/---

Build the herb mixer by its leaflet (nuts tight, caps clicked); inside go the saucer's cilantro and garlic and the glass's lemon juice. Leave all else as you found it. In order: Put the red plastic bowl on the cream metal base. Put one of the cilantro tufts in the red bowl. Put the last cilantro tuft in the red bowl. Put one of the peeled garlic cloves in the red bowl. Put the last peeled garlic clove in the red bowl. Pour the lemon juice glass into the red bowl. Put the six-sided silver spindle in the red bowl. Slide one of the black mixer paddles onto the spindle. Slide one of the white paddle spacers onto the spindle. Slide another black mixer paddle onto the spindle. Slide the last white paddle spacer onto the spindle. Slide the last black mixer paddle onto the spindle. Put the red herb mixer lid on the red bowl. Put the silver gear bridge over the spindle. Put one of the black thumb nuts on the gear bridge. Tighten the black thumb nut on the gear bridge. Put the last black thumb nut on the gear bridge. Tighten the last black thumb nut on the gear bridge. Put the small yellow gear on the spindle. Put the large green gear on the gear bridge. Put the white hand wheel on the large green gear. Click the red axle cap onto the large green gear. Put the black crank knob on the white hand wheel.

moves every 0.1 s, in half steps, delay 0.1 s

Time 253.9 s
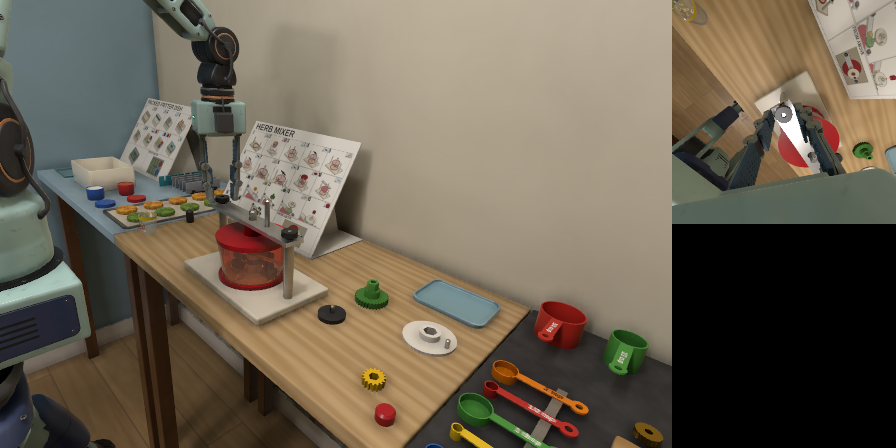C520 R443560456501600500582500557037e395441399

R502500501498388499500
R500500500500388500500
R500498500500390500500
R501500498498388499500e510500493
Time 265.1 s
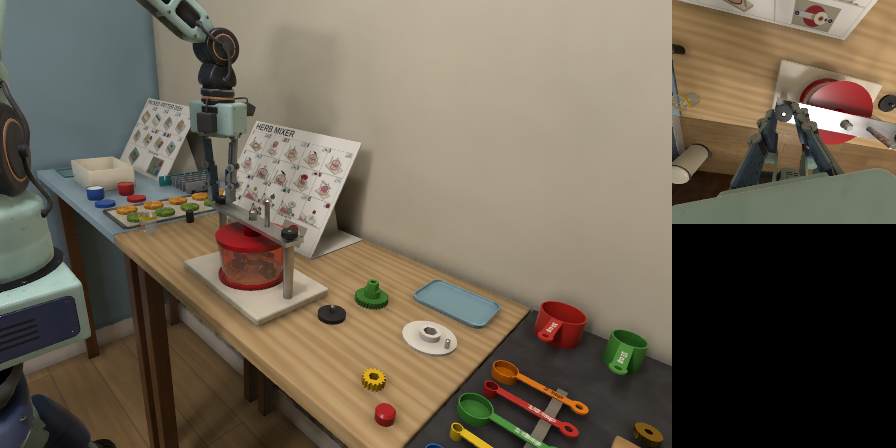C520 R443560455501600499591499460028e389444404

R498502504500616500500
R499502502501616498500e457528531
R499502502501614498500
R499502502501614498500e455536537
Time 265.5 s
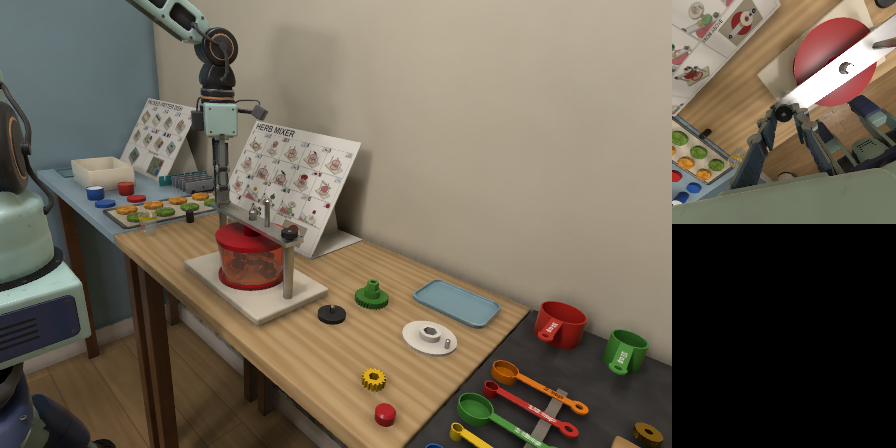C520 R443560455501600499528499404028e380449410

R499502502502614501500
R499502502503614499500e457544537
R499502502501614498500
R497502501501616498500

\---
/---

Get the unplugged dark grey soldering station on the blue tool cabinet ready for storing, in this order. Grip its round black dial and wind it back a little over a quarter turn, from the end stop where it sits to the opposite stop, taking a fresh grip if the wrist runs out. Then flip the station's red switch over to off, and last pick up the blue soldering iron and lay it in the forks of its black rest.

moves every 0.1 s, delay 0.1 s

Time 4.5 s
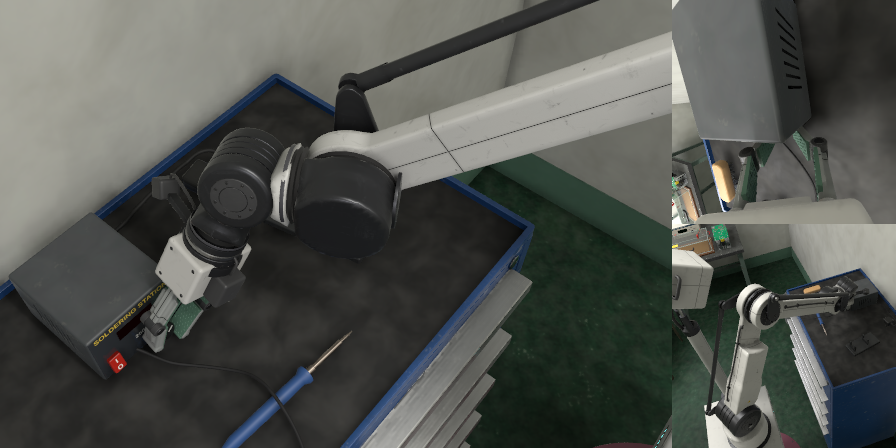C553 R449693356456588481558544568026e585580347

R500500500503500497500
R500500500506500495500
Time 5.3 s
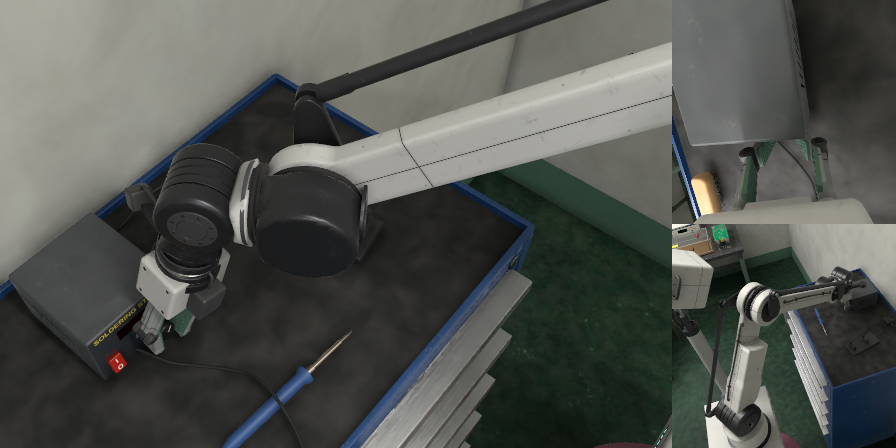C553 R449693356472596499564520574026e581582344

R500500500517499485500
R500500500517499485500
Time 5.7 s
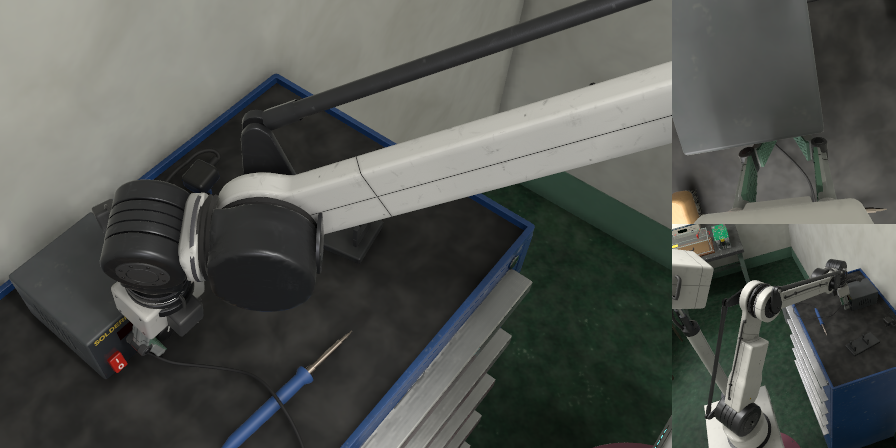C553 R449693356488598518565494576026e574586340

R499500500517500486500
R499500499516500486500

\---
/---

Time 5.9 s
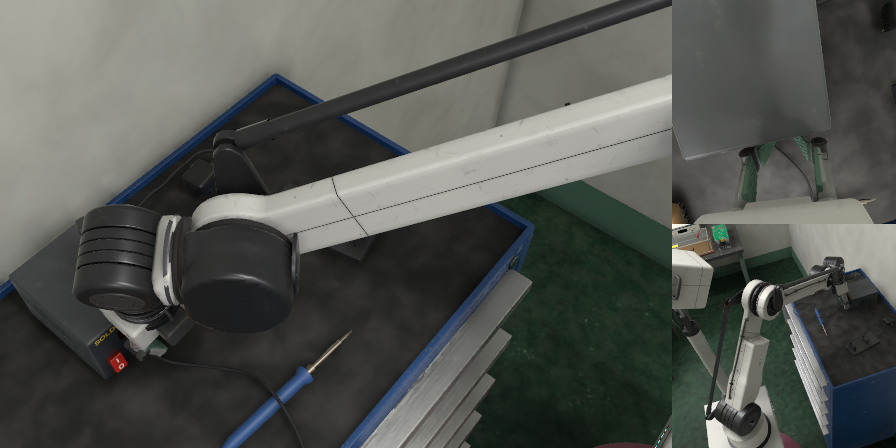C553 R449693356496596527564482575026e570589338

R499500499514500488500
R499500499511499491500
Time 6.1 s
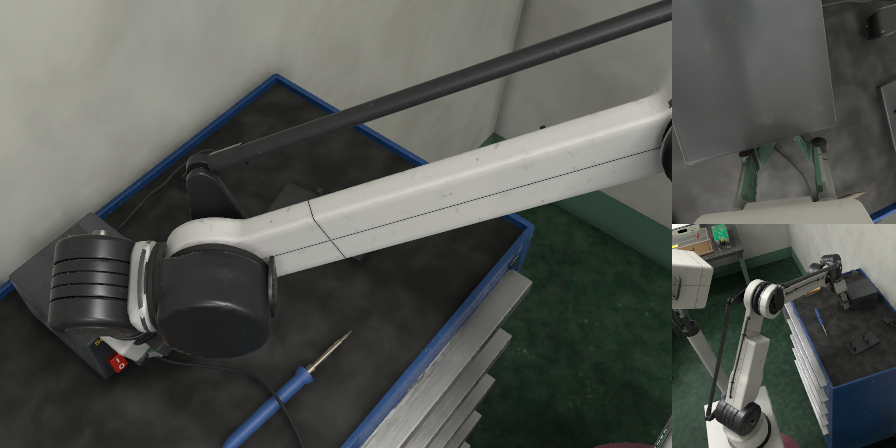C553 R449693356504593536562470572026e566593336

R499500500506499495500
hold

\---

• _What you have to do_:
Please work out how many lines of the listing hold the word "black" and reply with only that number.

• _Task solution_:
2